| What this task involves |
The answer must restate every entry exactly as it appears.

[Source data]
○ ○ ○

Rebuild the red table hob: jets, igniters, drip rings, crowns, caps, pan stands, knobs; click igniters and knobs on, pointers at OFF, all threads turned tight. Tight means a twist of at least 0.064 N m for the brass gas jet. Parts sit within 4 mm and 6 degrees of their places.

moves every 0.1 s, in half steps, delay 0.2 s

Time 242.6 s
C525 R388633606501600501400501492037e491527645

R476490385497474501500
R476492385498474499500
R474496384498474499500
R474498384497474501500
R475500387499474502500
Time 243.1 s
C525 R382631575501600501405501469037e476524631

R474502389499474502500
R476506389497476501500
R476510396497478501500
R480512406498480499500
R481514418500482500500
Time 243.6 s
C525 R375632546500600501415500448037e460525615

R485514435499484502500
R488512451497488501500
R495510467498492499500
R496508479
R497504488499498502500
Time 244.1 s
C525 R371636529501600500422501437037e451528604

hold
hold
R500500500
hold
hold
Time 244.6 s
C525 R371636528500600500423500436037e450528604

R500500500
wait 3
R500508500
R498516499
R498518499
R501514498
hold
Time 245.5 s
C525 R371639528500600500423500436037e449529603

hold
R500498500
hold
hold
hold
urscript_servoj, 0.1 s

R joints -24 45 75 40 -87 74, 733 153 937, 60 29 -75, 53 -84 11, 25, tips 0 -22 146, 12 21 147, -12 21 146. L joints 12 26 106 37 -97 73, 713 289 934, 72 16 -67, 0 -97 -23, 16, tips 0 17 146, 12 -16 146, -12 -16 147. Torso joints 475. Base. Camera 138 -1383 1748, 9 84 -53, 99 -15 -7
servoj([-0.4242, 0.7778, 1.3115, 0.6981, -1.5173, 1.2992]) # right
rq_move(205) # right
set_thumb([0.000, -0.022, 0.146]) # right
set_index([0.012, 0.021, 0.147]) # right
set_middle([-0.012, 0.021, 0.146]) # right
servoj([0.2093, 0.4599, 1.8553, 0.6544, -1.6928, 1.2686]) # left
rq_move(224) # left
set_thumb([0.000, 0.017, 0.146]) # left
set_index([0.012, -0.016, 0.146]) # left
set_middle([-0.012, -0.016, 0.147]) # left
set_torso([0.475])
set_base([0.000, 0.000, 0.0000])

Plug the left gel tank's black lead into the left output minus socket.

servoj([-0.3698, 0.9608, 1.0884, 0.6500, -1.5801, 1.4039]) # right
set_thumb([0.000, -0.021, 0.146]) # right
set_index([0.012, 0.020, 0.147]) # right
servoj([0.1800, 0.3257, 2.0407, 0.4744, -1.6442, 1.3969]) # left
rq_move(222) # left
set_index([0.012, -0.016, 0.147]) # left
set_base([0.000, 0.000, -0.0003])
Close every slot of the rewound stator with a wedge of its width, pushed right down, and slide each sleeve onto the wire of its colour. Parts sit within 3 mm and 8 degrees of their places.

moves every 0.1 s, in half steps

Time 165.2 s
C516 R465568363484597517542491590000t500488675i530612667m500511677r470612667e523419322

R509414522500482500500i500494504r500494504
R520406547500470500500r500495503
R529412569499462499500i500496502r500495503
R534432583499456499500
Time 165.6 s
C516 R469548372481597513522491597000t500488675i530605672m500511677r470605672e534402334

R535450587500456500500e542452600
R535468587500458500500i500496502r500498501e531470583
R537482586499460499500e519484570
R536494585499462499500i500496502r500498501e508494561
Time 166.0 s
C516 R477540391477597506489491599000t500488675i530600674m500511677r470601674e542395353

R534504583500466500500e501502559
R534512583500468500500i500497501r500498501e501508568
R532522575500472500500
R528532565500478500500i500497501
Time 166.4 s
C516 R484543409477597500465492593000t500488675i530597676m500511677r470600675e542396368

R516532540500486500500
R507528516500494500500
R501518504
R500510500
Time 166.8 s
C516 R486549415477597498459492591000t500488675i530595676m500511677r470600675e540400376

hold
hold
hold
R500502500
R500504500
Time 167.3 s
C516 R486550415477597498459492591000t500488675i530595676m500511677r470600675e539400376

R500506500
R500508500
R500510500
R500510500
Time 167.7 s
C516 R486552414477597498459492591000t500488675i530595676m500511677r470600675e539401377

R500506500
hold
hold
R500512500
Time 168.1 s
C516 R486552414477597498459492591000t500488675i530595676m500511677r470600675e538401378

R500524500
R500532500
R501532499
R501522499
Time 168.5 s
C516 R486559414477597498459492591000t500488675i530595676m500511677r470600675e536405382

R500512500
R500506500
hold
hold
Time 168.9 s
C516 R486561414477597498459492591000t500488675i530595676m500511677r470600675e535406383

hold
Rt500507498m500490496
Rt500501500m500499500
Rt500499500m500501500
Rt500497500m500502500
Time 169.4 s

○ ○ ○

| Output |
Rebuild the red table hob: jets, igniters, drip rings, crowns, caps, pan stands, knobs; click igniters and knobs on, pointers at OFF, all threads turned tight. Tight means a twist of at least 0.064 N m for the brass gas jet. Parts sit within 4 mm and 6 degrees of their places.

moves every 0.1 s, in half steps, delay 0.2 s

Time 242.6 s
C525 R388633606501600501400501492037e491527645

R476490385497474501500
R476492385498474499500
R474496384498474499500
R474498384497474501500
R475500387499474502500
Time 243.1 s
C525 R382631575501600501405501469037e476524631

R474502389499474502500
R476506389497476501500
R476510396497478501500
R480512406498480499500
R481514418500482500500
Time 243.6 s
C525 R375632546500600501415500448037e460525615

R485514435499484502500
R488512451497488501500
R495510467498492499500
R496508479
R497504488499498502500
Time 244.1 s
C525 R371636529501600500422501437037e451528604

hold
hold
R500500500
hold
hold
Time 244.6 s
C525 R371636528500600500423500436037e450528604

R500500500
wait 3
R500508500
R498516499
R498518499
R501514498
hold
Time 245.5 s
C525 R371639528500600500423500436037e449529603

hold
R500498500
hold
hold
hold
urscript_servoj, 0.1 s

R joints -24 45 75 40 -87 74, 733 153 937, 60 29 -75, 53 -84 11, 25, tips 0 -22 146, 12 21 147, -12 21 146. L joints 12 26 106 37 -97 73, 713 289 934, 72 16 -67, 0 -97 -23, 16, tips 0 17 146, 12 -16 146, -12 -16 147. Torso joints 475. Base. Camera 138 -1383 1748, 9 84 -53, 99 -15 -7
servoj([-0.4242, 0.7778, 1.3115, 0.6981, -1.5173, 1.2992]) # right
rq_move(205) # right
set_thumb([0.000, -0.022, 0.146]) # right
set_index([0.012, 0.021, 0.147]) # right
set_middle([-0.012, 0.021, 0.146]) # right
servoj([0.2093, 0.4599, 1.8553, 0.6544, -1.6928, 1.2686]) # left
rq_move(224) # left
set_thumb([0.000, 0.017, 0.146]) # left
set_index([0.012, -0.016, 0.146]) # left
set_middle([-0.012, -0.016, 0.147]) # left
set_torso([0.475])
set_base([0.000, 0.000, 0.0000])

Plug the left gel tank's black lead into the left output minus socket.

servoj([-0.3698, 0.9608, 1.0884, 0.6500, -1.5801, 1.4039]) # right
set_thumb([0.000, -0.021, 0.146]) # right
set_index([0.012, 0.020, 0.147]) # right
servoj([0.1800, 0.3257, 2.0407, 0.4744, -1.6442, 1.3969]) # left
rq_move(222) # left
set_index([0.012, -0.016, 0.147]) # left
set_base([0.000, 0.000, -0.0003])
Close every slot of the rewound stator with a wedge of its width, pushed right down, and slide each sleeve onto the wire of its colour. Parts sit within 3 mm and 8 degrees of their places.

moves every 0.1 s, in half steps

Time 165.2 s
C516 R465568363484597517542491590000t500488675i530612667m500511677r470612667e523419322

R509414522500482500500i500494504r500494504
R520406547500470500500r500495503
R529412569499462499500i500496502r500495503
R534432583499456499500
Time 165.6 s
C516 R469548372481597513522491597000t500488675i530605672m500511677r470605672e534402334

R535450587500456500500e542452600
R535468587500458500500i500496502r500498501e531470583
R537482586499460499500e519484570
R536494585499462499500i500496502r500498501e508494561
Time 166.0 s
C516 R477540391477597506489491599000t500488675i530600674m500511677r470601674e542395353

R534504583500466500500e501502559
R534512583500468500500i500497501r500498501e501508568
R532522575500472500500
R528532565500478500500i500497501
Time 166.4 s
C516 R484543409477597500465492593000t500488675i530597676m500511677r470600675e542396368

R516532540500486500500
R507528516500494500500
R501518504
R500510500
Time 166.8 s
C516 R486549415477597498459492591000t500488675i530595676m500511677r470600675e540400376

hold
hold
hold
R500502500
R500504500
Time 167.3 s
C516 R486550415477597498459492591000t500488675i530595676m500511677r470600675e539400376

R500506500
R500508500
R500510500
R500510500
Time 167.7 s
C516 R486552414477597498459492591000t500488675i530595676m500511677r470600675e539401377

R500506500
hold
hold
R500512500
Time 168.1 s
C516 R486552414477597498459492591000t500488675i530595676m500511677r470600675e538401378

R500524500
R500532500
R501532499
R501522499
Time 168.5 s
C516 R486559414477597498459492591000t500488675i530595676m500511677r470600675e536405382

R500512500
R500506500
hold
hold
Time 168.9 s
C516 R486561414477597498459492591000t500488675i530595676m500511677r470600675e535406383

hold
Rt500507498m500490496
Rt500501500m500499500
Rt500499500m500501500
Rt500497500m500502500
Time 169.4 s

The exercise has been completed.